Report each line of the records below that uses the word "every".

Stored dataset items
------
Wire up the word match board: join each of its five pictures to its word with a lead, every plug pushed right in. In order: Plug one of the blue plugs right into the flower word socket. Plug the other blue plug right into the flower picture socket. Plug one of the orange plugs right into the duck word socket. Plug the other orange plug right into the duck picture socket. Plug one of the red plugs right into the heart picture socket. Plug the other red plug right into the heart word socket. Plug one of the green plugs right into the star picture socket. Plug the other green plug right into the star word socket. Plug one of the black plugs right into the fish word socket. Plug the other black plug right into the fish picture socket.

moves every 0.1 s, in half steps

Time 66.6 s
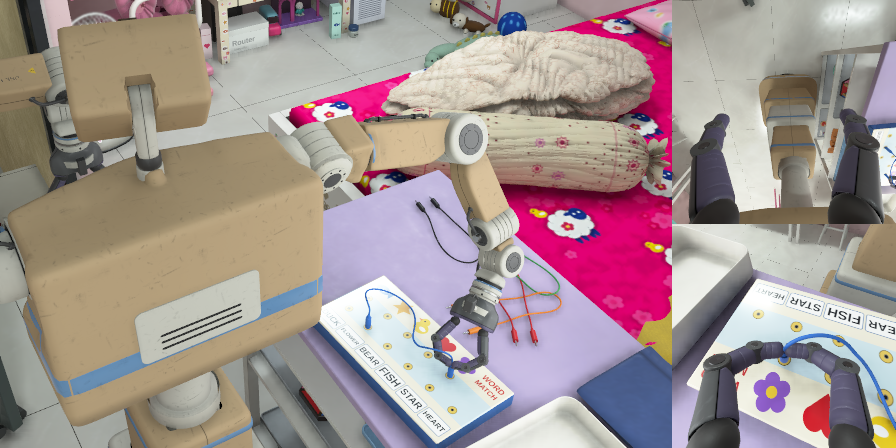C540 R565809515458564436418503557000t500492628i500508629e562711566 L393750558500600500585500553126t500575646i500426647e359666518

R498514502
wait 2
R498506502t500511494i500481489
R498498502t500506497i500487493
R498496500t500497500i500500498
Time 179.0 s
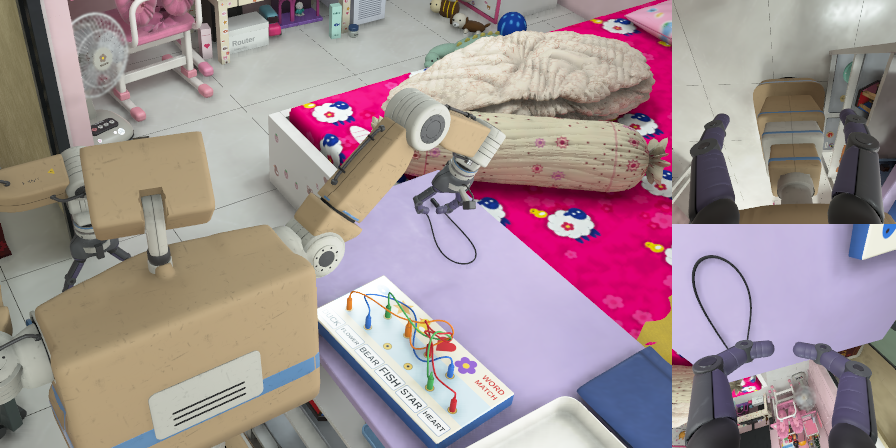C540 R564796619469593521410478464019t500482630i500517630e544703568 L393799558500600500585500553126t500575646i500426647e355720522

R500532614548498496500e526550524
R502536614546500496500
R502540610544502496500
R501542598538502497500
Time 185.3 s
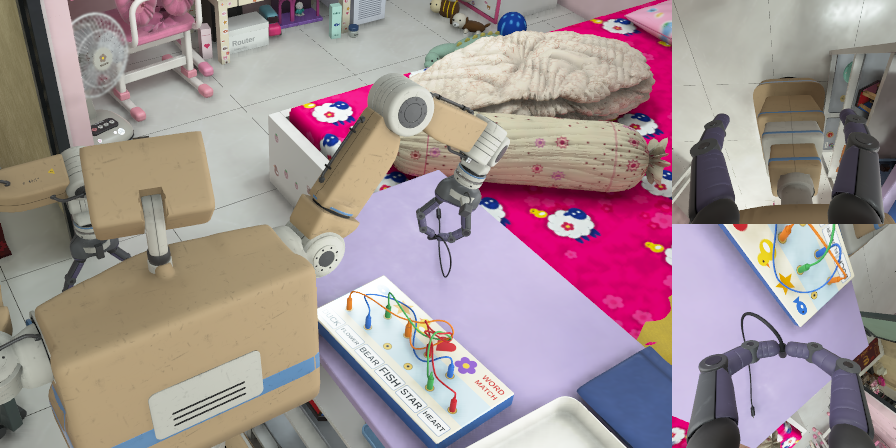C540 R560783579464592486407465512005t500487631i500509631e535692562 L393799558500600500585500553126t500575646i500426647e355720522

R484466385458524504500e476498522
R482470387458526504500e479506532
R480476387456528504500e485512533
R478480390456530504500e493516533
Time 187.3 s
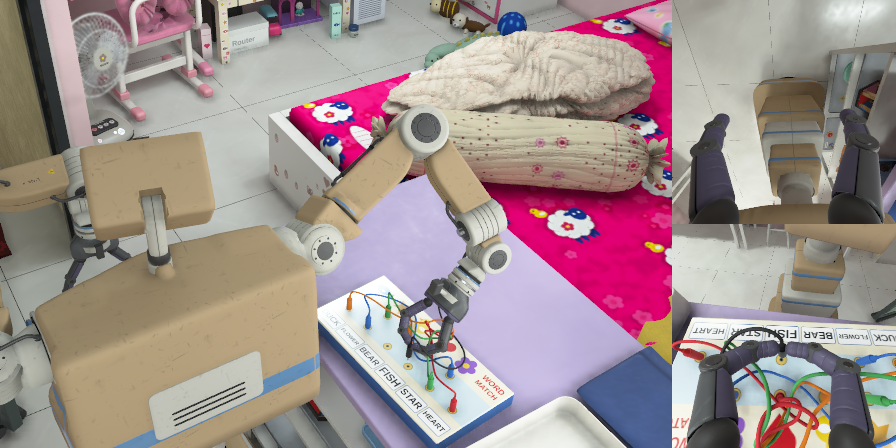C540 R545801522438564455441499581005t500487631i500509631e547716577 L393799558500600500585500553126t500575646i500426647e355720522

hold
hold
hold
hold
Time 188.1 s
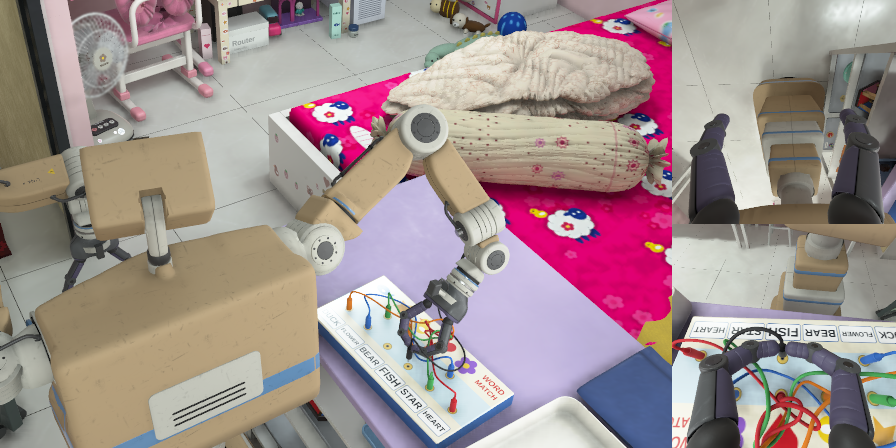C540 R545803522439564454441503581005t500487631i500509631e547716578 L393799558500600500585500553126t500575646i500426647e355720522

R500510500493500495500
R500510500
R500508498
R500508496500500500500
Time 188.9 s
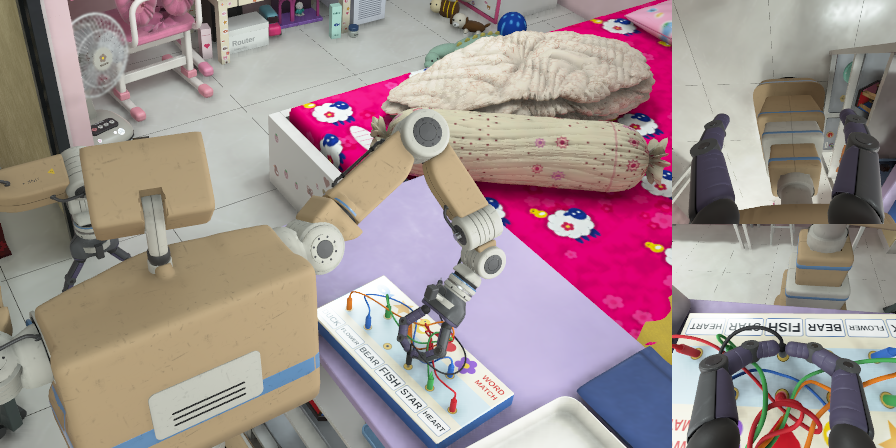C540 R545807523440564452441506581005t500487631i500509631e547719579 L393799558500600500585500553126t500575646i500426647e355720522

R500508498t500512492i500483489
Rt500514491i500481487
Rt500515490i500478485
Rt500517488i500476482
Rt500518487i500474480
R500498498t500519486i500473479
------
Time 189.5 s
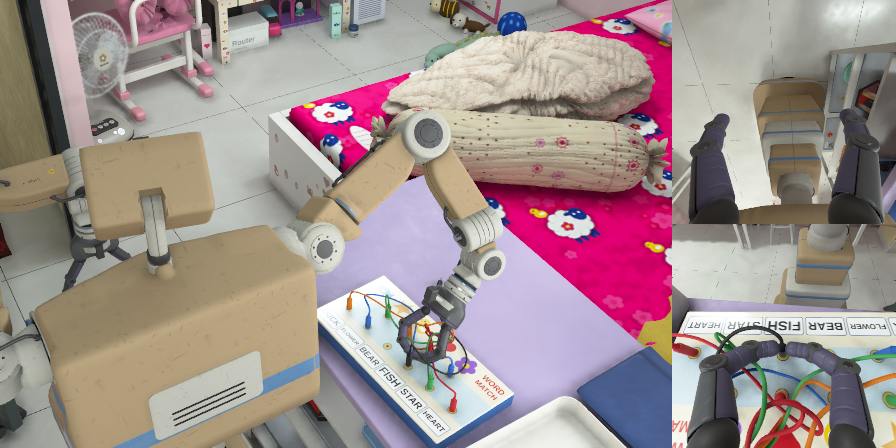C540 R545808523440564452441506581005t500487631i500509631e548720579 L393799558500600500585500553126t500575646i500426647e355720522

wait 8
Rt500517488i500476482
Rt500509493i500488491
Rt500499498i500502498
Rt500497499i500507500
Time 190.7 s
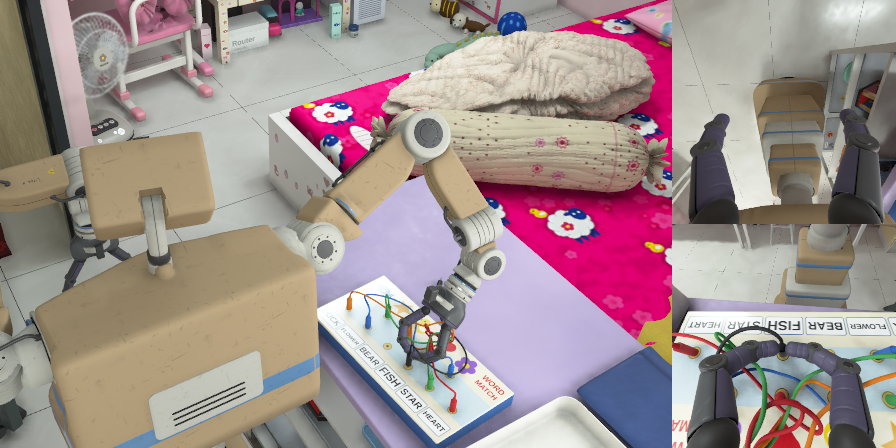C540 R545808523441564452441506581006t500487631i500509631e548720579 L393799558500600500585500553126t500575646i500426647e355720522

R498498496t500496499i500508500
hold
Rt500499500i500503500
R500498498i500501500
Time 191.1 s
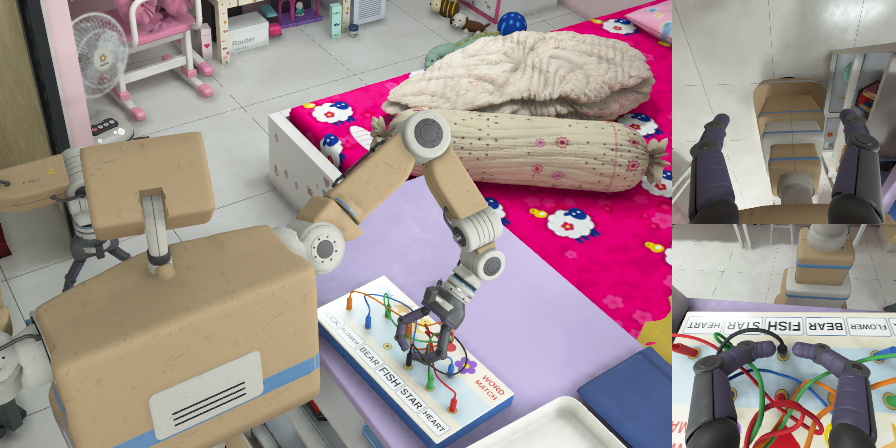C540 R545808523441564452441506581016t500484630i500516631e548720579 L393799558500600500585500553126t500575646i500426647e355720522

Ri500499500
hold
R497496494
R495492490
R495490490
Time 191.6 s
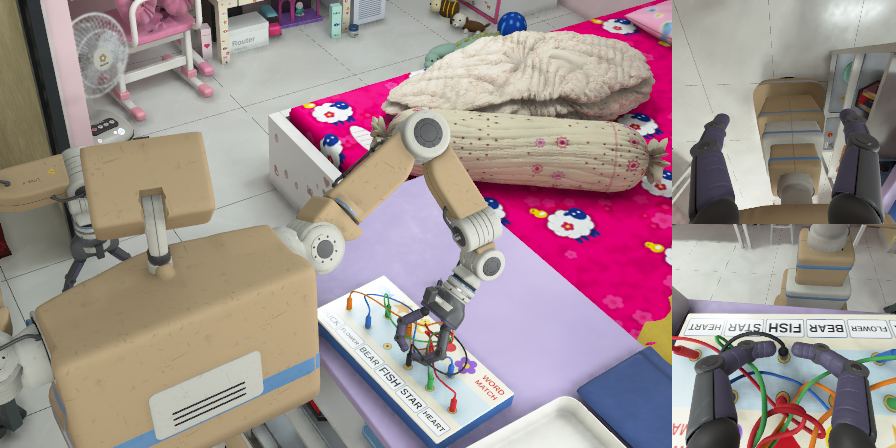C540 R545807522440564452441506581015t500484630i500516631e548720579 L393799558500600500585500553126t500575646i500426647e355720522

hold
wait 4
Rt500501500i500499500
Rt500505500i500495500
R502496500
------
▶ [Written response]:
Wire up the word match board: join each of its five pictures to its word with a lead, every plug pushed right in. In order: Plug one of the blue plugs right into the flower word socket. Plug the other blue plug right into the flower picture socket. Plug one of the orange plugs right into the duck word socket. Plug the other orange plug right into the duck picture socket. Plug one of the red plugs right into the heart picture socket. Plug the other red plug right into the heart word socket. Plug one of the green plugs right into the star picture socket. Plug the other green plug right into the star word socket. Plug one of the black plugs right into the fish word socket. Plug the other black plug right into the fish picture socket.
moves every 0.1 s, in half steps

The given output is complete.